Under the circumstances, optical lens producers face the same challenge of how to implement synchronous motion control on the production line to achieve high-performance and high-precision control. Most manufacturers are used to satisfying their production needs by expanding motion control cards. The increase in the number of motion control cards means there are more axes that need to be controlled. Therefore, synchronous action across axes (cards) holds the key to increasing capacity, which is unlikely to happen due to limitation of the traditional architecture. Furthermore, with a limited number of I/O slots, industrial computers can hardly support continuing motion control card expansions. As a result, vendors have no choice but to keep buying more industrial computers, which imposes burden in terms of both costs and space. This is another challenge for the optical lens industry. Chia-Wei Yang, market development manager, automation business center, Adlink, commented optical lens producers are phasing in Ethercat solutions to overcome the above-mentioned challenges and enhance production flexibility. They hope to use out-of-box control and connect all Ethercat masters and slaves with the same Ethernet cable so different axes under the control of different motion control cards have a chance to move in synchronization. Moreover, with the same Ethernet cable, optical lens producers can add new slave equipment at any time to address the needs for capacity expansion. Taking Adlink’s Ethercat solution for example, up to 64 axes can operate in synchronization and the availability of 10,000 DI/O and 2,500 AI/O allows ample expandability.

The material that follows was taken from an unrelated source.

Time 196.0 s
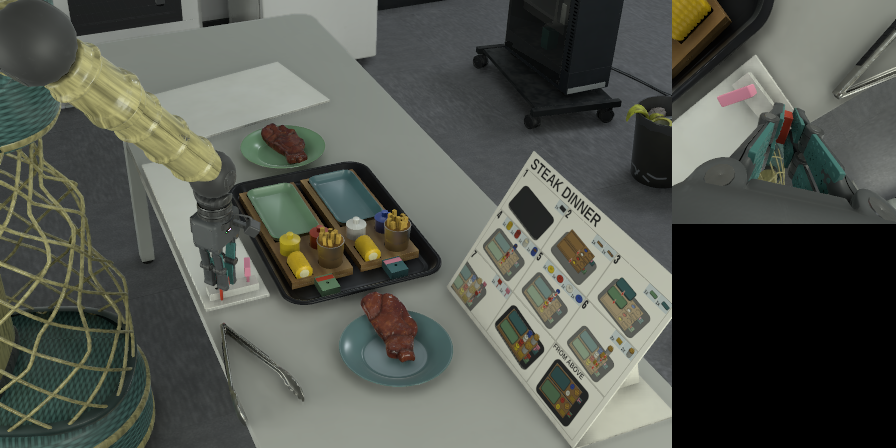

Figure 2 | Talos-2000 integrates complete APIs for highly synchronized and time-deterministic event-triggered motion & I/O control, high precision image capture, and data transmission. (Figure: Adlink Technology Inc.)

Figure 2 | Talos-2000 integrates complete APIs for highly synchronized and time-deterministic event-triggered motion & I/O control, high precision image capture, and data transmission. (Figure: Adlink Technology Inc.)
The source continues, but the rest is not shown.